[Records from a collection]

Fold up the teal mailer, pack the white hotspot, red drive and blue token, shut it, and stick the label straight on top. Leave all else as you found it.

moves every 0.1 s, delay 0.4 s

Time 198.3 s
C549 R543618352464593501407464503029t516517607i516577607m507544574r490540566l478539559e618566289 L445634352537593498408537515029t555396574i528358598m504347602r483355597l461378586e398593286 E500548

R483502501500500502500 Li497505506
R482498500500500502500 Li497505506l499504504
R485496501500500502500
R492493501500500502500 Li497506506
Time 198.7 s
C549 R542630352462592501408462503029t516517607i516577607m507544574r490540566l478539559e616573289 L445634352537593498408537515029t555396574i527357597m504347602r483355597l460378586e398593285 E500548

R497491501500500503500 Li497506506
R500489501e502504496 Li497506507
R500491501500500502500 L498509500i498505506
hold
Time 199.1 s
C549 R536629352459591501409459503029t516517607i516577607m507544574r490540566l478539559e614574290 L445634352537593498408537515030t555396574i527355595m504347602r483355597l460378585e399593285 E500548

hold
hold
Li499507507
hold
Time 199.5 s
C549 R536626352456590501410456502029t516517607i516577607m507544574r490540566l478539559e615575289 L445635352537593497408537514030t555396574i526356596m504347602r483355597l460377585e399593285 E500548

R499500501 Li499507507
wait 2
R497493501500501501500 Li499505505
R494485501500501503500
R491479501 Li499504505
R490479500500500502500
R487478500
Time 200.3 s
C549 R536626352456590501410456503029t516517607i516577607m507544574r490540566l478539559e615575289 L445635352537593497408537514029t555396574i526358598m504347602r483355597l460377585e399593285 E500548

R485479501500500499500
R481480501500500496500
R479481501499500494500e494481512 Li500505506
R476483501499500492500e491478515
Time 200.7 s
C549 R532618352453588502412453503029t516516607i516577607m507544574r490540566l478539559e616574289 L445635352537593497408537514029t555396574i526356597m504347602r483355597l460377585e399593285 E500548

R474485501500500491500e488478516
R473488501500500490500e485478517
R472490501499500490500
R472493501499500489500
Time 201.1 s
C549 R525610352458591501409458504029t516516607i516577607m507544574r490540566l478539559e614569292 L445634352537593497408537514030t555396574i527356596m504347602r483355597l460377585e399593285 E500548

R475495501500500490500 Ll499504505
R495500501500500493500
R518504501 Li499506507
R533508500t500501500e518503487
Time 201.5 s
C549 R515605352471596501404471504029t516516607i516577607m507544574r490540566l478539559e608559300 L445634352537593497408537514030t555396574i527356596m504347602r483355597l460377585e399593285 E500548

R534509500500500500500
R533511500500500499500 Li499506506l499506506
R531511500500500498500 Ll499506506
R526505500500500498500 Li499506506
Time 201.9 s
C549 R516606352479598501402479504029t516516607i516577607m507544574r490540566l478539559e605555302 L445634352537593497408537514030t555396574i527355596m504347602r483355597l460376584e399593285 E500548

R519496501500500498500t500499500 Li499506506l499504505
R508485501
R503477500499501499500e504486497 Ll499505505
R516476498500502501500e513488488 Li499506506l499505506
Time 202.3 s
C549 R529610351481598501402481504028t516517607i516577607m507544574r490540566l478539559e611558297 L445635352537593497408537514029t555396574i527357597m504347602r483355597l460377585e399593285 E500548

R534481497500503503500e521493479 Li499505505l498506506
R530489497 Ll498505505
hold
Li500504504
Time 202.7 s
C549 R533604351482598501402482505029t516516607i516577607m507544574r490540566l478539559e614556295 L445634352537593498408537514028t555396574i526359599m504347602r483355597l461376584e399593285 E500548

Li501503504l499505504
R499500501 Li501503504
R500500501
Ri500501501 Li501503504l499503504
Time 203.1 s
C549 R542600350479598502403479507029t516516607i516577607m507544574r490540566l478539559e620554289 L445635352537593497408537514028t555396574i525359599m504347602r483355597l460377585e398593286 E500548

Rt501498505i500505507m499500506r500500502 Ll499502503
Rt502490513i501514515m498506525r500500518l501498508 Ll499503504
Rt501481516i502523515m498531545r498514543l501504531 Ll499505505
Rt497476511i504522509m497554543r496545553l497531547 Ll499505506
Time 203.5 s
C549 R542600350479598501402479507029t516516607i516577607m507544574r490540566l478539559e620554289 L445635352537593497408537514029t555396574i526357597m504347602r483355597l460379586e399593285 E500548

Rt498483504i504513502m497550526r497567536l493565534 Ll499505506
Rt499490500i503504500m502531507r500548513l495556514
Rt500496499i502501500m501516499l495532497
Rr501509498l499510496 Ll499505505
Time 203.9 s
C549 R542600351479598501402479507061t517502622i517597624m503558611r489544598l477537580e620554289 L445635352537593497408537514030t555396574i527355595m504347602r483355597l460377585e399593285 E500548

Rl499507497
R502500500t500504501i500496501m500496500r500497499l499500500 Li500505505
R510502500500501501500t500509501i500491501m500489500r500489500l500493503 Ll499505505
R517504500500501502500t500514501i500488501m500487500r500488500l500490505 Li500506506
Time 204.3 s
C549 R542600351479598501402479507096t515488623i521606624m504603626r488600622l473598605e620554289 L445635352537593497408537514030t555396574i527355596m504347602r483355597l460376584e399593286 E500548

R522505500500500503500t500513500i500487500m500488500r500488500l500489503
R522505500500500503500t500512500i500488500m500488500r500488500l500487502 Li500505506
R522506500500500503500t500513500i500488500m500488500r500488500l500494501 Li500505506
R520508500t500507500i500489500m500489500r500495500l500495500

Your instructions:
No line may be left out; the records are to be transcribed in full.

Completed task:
Fold up the teal mailer, pack the white hotspot, red drive and blue token, shut it, and stick the label straight on top. Leave all else as you found it.

moves every 0.1 s, delay 0.4 s

Time 198.3 s
C549 R543618352464593501407464503029t516517607i516577607m507544574r490540566l478539559e618566289 L445634352537593498408537515029t555396574i528358598m504347602r483355597l461378586e398593286 E500548

R483502501500500502500 Li497505506
R482498500500500502500 Li497505506l499504504
R485496501500500502500
R492493501500500502500 Li497506506
Time 198.7 s
C549 R542630352462592501408462503029t516517607i516577607m507544574r490540566l478539559e616573289 L445634352537593498408537515029t555396574i527357597m504347602r483355597l460378586e398593285 E500548

R497491501500500503500 Li497506506
R500489501e502504496 Li497506507
R500491501500500502500 L498509500i498505506
hold
Time 199.1 s
C549 R536629352459591501409459503029t516517607i516577607m507544574r490540566l478539559e614574290 L445634352537593498408537515030t555396574i527355595m504347602r483355597l460378585e399593285 E500548

hold
hold
Li499507507
hold
Time 199.5 s
C549 R536626352456590501410456502029t516517607i516577607m507544574r490540566l478539559e615575289 L445635352537593497408537514030t555396574i526356596m504347602r483355597l460377585e399593285 E500548

R499500501 Li499507507
wait 2
R497493501500501501500 Li499505505
R494485501500501503500
R491479501 Li499504505
R490479500500500502500
R487478500
Time 200.3 s
C549 R536626352456590501410456503029t516517607i516577607m507544574r490540566l478539559e615575289 L445635352537593497408537514029t555396574i526358598m504347602r483355597l460377585e399593285 E500548

R485479501500500499500
R481480501500500496500
R479481501499500494500e494481512 Li500505506
R476483501499500492500e491478515
Time 200.7 s
C549 R532618352453588502412453503029t516516607i516577607m507544574r490540566l478539559e616574289 L445635352537593497408537514029t555396574i526356597m504347602r483355597l460377585e399593285 E500548

R474485501500500491500e488478516
R473488501500500490500e485478517
R472490501499500490500
R472493501499500489500
Time 201.1 s
C549 R525610352458591501409458504029t516516607i516577607m507544574r490540566l478539559e614569292 L445634352537593497408537514030t555396574i527356596m504347602r483355597l460377585e399593285 E500548

R475495501500500490500 Ll499504505
R495500501500500493500
R518504501 Li499506507
R533508500t500501500e518503487
Time 201.5 s
C549 R515605352471596501404471504029t516516607i516577607m507544574r490540566l478539559e608559300 L445634352537593497408537514030t555396574i527356596m504347602r483355597l460377585e399593285 E500548

R534509500500500500500
R533511500500500499500 Li499506506l499506506
R531511500500500498500 Ll499506506
R526505500500500498500 Li499506506
Time 201.9 s
C549 R516606352479598501402479504029t516516607i516577607m507544574r490540566l478539559e605555302 L445634352537593497408537514030t555396574i527355596m504347602r483355597l460376584e399593285 E500548

R519496501500500498500t500499500 Li499506506l499504505
R508485501
R503477500499501499500e504486497 Ll499505505
R516476498500502501500e513488488 Li499506506l499505506
Time 202.3 s
C549 R529610351481598501402481504028t516517607i516577607m507544574r490540566l478539559e611558297 L445635352537593497408537514029t555396574i527357597m504347602r483355597l460377585e399593285 E500548

R534481497500503503500e521493479 Li499505505l498506506
R530489497 Ll498505505
hold
Li500504504
Time 202.7 s
C549 R533604351482598501402482505029t516516607i516577607m507544574r490540566l478539559e614556295 L445634352537593498408537514028t555396574i526359599m504347602r483355597l461376584e399593285 E500548

Li501503504l499505504
R499500501 Li501503504
R500500501
Ri500501501 Li501503504l499503504
Time 203.1 s
C549 R542600350479598502403479507029t516516607i516577607m507544574r490540566l478539559e620554289 L445635352537593497408537514028t555396574i525359599m504347602r483355597l460377585e398593286 E500548

Rt501498505i500505507m499500506r500500502 Ll499502503
Rt502490513i501514515m498506525r500500518l501498508 Ll499503504
Rt501481516i502523515m498531545r498514543l501504531 Ll499505505
Rt497476511i504522509m497554543r496545553l497531547 Ll499505506
Time 203.5 s
C549 R542600350479598501402479507029t516516607i516577607m507544574r490540566l478539559e620554289 L445635352537593497408537514029t555396574i526357597m504347602r483355597l460379586e399593285 E500548

Rt498483504i504513502m497550526r497567536l493565534 Ll499505506
Rt499490500i503504500m502531507r500548513l495556514
Rt500496499i502501500m501516499l495532497
Rr501509498l499510496 Ll499505505
Time 203.9 s
C549 R542600351479598501402479507061t517502622i517597624m503558611r489544598l477537580e620554289 L445635352537593497408537514030t555396574i527355595m504347602r483355597l460377585e399593285 E500548

Rl499507497
R502500500t500504501i500496501m500496500r500497499l499500500 Li500505505
R510502500500501501500t500509501i500491501m500489500r500489500l500493503 Ll499505505
R517504500500501502500t500514501i500488501m500487500r500488500l500490505 Li500506506
Time 204.3 s
C549 R542600351479598501402479507096t515488623i521606624m504603626r488600622l473598605e620554289 L445635352537593497408537514030t555396574i527355596m504347602r483355597l460376584e399593286 E500548

R522505500500500503500t500513500i500487500m500488500r500488500l500489503
R522505500500500503500t500512500i500488500m500488500r500488500l500487502 Li500505506
R522506500500500503500t500513500i500488500m500488500r500488500l500494501 Li500505506
R520508500t500507500i500489500m500489500r500495500l500495500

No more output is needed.